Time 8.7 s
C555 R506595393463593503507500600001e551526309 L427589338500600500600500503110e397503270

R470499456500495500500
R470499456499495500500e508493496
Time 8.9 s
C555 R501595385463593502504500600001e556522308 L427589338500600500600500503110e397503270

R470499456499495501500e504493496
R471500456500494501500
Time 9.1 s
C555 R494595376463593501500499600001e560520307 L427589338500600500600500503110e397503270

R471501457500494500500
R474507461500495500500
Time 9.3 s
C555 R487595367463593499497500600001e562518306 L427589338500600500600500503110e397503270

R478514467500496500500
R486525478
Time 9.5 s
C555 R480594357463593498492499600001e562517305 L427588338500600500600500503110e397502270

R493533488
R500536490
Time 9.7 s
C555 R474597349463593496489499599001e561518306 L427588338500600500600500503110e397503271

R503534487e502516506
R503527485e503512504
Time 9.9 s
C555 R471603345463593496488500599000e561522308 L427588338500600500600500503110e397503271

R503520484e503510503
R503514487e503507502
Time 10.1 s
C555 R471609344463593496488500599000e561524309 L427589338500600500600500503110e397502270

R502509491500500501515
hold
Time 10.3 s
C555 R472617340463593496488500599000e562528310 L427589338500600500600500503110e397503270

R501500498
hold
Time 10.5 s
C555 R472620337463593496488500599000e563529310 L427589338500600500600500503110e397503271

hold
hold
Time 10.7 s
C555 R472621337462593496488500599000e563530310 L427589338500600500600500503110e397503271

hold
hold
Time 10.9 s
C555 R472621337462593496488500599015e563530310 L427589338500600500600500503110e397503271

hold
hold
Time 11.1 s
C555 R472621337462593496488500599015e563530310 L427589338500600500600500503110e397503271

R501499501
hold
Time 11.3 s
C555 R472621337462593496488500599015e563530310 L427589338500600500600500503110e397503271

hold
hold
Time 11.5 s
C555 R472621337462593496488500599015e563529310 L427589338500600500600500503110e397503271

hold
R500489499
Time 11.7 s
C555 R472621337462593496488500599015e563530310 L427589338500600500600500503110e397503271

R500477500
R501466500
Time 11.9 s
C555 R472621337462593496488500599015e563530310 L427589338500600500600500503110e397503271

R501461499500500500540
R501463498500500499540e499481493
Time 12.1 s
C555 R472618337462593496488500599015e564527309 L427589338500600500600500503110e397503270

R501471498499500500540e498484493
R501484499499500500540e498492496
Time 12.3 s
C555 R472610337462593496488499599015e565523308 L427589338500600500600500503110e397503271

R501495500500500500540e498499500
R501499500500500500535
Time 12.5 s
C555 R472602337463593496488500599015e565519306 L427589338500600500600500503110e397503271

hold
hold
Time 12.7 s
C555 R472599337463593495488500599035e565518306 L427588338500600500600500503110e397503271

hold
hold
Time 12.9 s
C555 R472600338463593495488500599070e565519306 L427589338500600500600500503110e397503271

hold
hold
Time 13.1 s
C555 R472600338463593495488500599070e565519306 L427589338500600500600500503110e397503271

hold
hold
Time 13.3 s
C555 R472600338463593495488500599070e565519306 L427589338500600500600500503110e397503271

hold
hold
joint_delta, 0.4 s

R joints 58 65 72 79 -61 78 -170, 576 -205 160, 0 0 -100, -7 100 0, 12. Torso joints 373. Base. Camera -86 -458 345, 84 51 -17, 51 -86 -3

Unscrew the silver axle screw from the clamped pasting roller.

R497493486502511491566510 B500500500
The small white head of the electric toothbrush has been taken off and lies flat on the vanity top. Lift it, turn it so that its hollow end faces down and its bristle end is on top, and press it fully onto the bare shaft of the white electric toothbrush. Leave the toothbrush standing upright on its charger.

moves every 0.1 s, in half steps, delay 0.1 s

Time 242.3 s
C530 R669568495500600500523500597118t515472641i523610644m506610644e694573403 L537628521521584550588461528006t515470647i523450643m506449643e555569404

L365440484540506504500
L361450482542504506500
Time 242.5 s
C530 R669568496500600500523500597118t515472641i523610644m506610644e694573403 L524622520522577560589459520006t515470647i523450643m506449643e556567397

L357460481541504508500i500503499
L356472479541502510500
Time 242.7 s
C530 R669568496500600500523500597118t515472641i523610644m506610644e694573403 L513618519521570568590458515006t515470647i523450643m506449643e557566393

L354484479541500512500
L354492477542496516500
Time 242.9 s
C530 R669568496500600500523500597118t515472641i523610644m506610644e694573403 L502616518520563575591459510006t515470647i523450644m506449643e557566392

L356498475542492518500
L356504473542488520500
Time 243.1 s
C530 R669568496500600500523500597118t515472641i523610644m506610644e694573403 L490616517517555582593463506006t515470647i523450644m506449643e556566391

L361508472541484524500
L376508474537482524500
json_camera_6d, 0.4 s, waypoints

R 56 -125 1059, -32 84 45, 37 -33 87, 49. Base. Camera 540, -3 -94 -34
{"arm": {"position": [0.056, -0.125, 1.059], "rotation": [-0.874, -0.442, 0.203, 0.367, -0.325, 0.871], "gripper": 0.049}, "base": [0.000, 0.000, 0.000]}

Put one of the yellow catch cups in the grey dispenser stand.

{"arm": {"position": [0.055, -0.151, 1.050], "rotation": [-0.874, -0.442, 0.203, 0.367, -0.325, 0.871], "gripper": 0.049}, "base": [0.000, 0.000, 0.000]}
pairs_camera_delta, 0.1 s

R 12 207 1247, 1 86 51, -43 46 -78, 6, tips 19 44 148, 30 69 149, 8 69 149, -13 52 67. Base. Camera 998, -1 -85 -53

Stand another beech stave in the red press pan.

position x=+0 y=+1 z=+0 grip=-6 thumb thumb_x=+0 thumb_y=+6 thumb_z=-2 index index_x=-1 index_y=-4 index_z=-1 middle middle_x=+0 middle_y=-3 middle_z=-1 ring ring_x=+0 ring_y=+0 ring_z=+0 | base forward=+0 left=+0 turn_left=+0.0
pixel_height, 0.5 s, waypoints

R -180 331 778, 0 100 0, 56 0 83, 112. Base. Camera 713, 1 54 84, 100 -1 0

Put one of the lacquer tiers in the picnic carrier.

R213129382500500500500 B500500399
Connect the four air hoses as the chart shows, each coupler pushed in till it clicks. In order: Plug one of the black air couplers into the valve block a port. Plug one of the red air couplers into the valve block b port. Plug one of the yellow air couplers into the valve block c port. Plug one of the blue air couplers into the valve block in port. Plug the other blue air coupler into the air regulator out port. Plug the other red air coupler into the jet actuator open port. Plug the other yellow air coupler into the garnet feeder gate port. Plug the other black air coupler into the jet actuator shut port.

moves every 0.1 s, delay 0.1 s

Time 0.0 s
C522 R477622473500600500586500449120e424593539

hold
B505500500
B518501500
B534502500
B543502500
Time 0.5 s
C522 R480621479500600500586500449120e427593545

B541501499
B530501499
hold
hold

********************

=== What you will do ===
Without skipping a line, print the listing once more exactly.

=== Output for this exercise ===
Time 8.7 s
C555 R506595393463593503507500600001e551526309 L427589338500600500600500503110e397503270

R470499456500495500500
R470499456499495500500e508493496
Time 8.9 s
C555 R501595385463593502504500600001e556522308 L427589338500600500600500503110e397503270

R470499456499495501500e504493496
R471500456500494501500
Time 9.1 s
C555 R494595376463593501500499600001e560520307 L427589338500600500600500503110e397503270

R471501457500494500500
R474507461500495500500
Time 9.3 s
C555 R487595367463593499497500600001e562518306 L427589338500600500600500503110e397503270

R478514467500496500500
R486525478
Time 9.5 s
C555 R480594357463593498492499600001e562517305 L427588338500600500600500503110e397502270

R493533488
R500536490
Time 9.7 s
C555 R474597349463593496489499599001e561518306 L427588338500600500600500503110e397503271

R503534487e502516506
R503527485e503512504
Time 9.9 s
C555 R471603345463593496488500599000e561522308 L427588338500600500600500503110e397503271

R503520484e503510503
R503514487e503507502
Time 10.1 s
C555 R471609344463593496488500599000e561524309 L427589338500600500600500503110e397502270

R502509491500500501515
hold
Time 10.3 s
C555 R472617340463593496488500599000e562528310 L427589338500600500600500503110e397503270

R501500498
hold
Time 10.5 s
C555 R472620337463593496488500599000e563529310 L427589338500600500600500503110e397503271

hold
hold
Time 10.7 s
C555 R472621337462593496488500599000e563530310 L427589338500600500600500503110e397503271

hold
hold
Time 10.9 s
C555 R472621337462593496488500599015e563530310 L427589338500600500600500503110e397503271

hold
hold
Time 11.1 s
C555 R472621337462593496488500599015e563530310 L427589338500600500600500503110e397503271

R501499501
hold
Time 11.3 s
C555 R472621337462593496488500599015e563530310 L427589338500600500600500503110e397503271

hold
hold
Time 11.5 s
C555 R472621337462593496488500599015e563529310 L427589338500600500600500503110e397503271

hold
R500489499
Time 11.7 s
C555 R472621337462593496488500599015e563530310 L427589338500600500600500503110e397503271

R500477500
R501466500
Time 11.9 s
C555 R472621337462593496488500599015e563530310 L427589338500600500600500503110e397503271

R501461499500500500540
R501463498500500499540e499481493
Time 12.1 s
C555 R472618337462593496488500599015e564527309 L427589338500600500600500503110e397503270

R501471498499500500540e498484493
R501484499499500500540e498492496
Time 12.3 s
C555 R472610337462593496488499599015e565523308 L427589338500600500600500503110e397503271

R501495500500500500540e498499500
R501499500500500500535
Time 12.5 s
C555 R472602337463593496488500599015e565519306 L427589338500600500600500503110e397503271

hold
hold
Time 12.7 s
C555 R472599337463593495488500599035e565518306 L427588338500600500600500503110e397503271

hold
hold
Time 12.9 s
C555 R472600338463593495488500599070e565519306 L427589338500600500600500503110e397503271

hold
hold
Time 13.1 s
C555 R472600338463593495488500599070e565519306 L427589338500600500600500503110e397503271

hold
hold
Time 13.3 s
C555 R472600338463593495488500599070e565519306 L427589338500600500600500503110e397503271

hold
hold
joint_delta, 0.4 s

R joints 58 65 72 79 -61 78 -170, 576 -205 160, 0 0 -100, -7 100 0, 12. Torso joints 373. Base. Camera -86 -458 345, 84 51 -17, 51 -86 -3

Unscrew the silver axle screw from the clamped pasting roller.

R497493486502511491566510 B500500500
The small white head of the electric toothbrush has been taken off and lies flat on the vanity top. Lift it, turn it so that its hollow end faces down and its bristle end is on top, and press it fully onto the bare shaft of the white electric toothbrush. Leave the toothbrush standing upright on its charger.

moves every 0.1 s, in half steps, delay 0.1 s

Time 242.3 s
C530 R669568495500600500523500597118t515472641i523610644m506610644e694573403 L537628521521584550588461528006t515470647i523450643m506449643e555569404

L365440484540506504500
L361450482542504506500
Time 242.5 s
C530 R669568496500600500523500597118t515472641i523610644m506610644e694573403 L524622520522577560589459520006t515470647i523450643m506449643e556567397

L357460481541504508500i500503499
L356472479541502510500
Time 242.7 s
C530 R669568496500600500523500597118t515472641i523610644m506610644e694573403 L513618519521570568590458515006t515470647i523450643m506449643e557566393

L354484479541500512500
L354492477542496516500
Time 242.9 s
C530 R669568496500600500523500597118t515472641i523610644m506610644e694573403 L502616518520563575591459510006t515470647i523450644m506449643e557566392

L356498475542492518500
L356504473542488520500
Time 243.1 s
C530 R669568496500600500523500597118t515472641i523610644m506610644e694573403 L490616517517555582593463506006t515470647i523450644m506449643e556566391

L361508472541484524500
L376508474537482524500
json_camera_6d, 0.4 s, waypoints

R 56 -125 1059, -32 84 45, 37 -33 87, 49. Base. Camera 540, -3 -94 -34
{"arm": {"position": [0.056, -0.125, 1.059], "rotation": [-0.874, -0.442, 0.203, 0.367, -0.325, 0.871], "gripper": 0.049}, "base": [0.000, 0.000, 0.000]}

Put one of the yellow catch cups in the grey dispenser stand.

{"arm": {"position": [0.055, -0.151, 1.050], "rotation": [-0.874, -0.442, 0.203, 0.367, -0.325, 0.871], "gripper": 0.049}, "base": [0.000, 0.000, 0.000]}
pairs_camera_delta, 0.1 s

R 12 207 1247, 1 86 51, -43 46 -78, 6, tips 19 44 148, 30 69 149, 8 69 149, -13 52 67. Base. Camera 998, -1 -85 -53

Stand another beech stave in the red press pan.

position x=+0 y=+1 z=+0 grip=-6 thumb thumb_x=+0 thumb_y=+6 thumb_z=-2 index index_x=-1 index_y=-4 index_z=-1 middle middle_x=+0 middle_y=-3 middle_z=-1 ring ring_x=+0 ring_y=+0 ring_z=+0 | base forward=+0 left=+0 turn_left=+0.0
pixel_height, 0.5 s, waypoints

R -180 331 778, 0 100 0, 56 0 83, 112. Base. Camera 713, 1 54 84, 100 -1 0

Put one of the lacquer tiers in the picnic carrier.

R213129382500500500500 B500500399
Connect the four air hoses as the chart shows, each coupler pushed in till it clicks. In order: Plug one of the black air couplers into the valve block a port. Plug one of the red air couplers into the valve block b port. Plug one of the yellow air couplers into the valve block c port. Plug one of the blue air couplers into the valve block in port. Plug the other blue air coupler into the air regulator out port. Plug the other red air coupler into the jet actuator open port. Plug the other yellow air coupler into the garnet feeder gate port. Plug the other black air coupler into the jet actuator shut port.

moves every 0.1 s, delay 0.1 s

Time 0.0 s
C522 R477622473500600500586500449120e424593539

hold
B505500500
B518501500
B534502500
B543502500
Time 0.5 s
C522 R480621479500600500586500449120e427593545

B541501499
B530501499
hold
hold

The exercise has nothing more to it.